Thursday, September 26, 2013

Mandatory student fees: Coalition split as Michael McCormack says fees important to regional universities

What is not mentioned below is that for many years student fees were used to  pay for Far-Left political agitation

There is division within the Federal Government over whether university students should pay a compulsory services charge that helps fund student unions and services.

Nationals MP Michael McCormack says his party is likely to oppose any move from the Coalition to abolish the fees.

There were reports today that Education Minister Christopher Pyne plans to scrap the mandatory fees, which are collected by universities who then distribute the money to student unions for on-campus services.

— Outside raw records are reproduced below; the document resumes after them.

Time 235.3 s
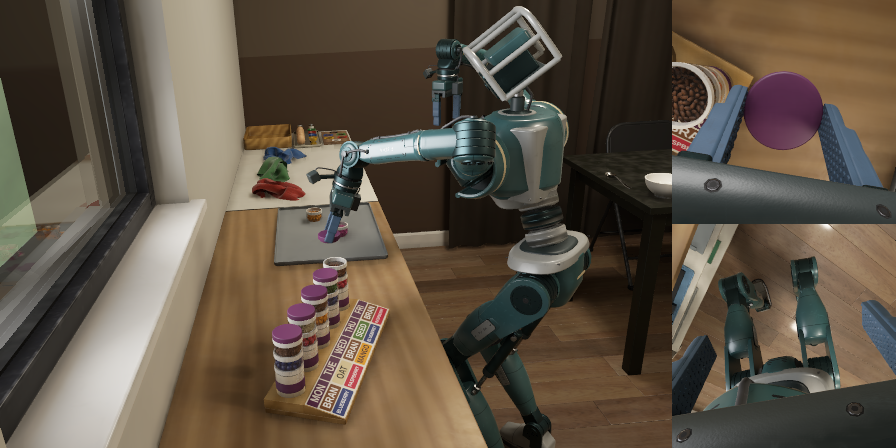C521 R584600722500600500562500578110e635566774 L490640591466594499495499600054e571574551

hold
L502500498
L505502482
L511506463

It is not the first time the issue has caused a split within the Coalition: Nationals MP Barnaby Joyce crossed the floor in 2005 when the Howard government first axed the fees.

The Rudd government then reinstated them in 2007.

Mr Pyne clarified his position on ABC Radio today, saying that while the Government remains opposed to the fees, it is "not a priority" of the Coalition to get rid of them.

But Mr McCormack told triple j's Hack program that the funds are essential to regional university campuses.  He said Nationals senator Fiona Nash was also against the fees, and National Party members were "surprised and shocked" at the reports today.

Mr McCormack says that while he is not sure if Mr Pyne intends to scrap the fees, but any decision should go before the entire Coalition.  "I think perhaps it has to go to a backbench committee where we have regional Liberals, as well as National Party members, who can argue the point on behalf of regional universities and regional students that the student services and amenities fee is an integral part of regional universities campuses," he said.

Mr McCormack says the Liberal Party is ideologically against compulsory unionism, but a blanket approach will not benefit regional universities.

"The Liberal Party, let's face it, are against compulsory unionism, they're against having to pay that fee that might otherwise go towards things that the people who are paying the fees don't want or need," he said.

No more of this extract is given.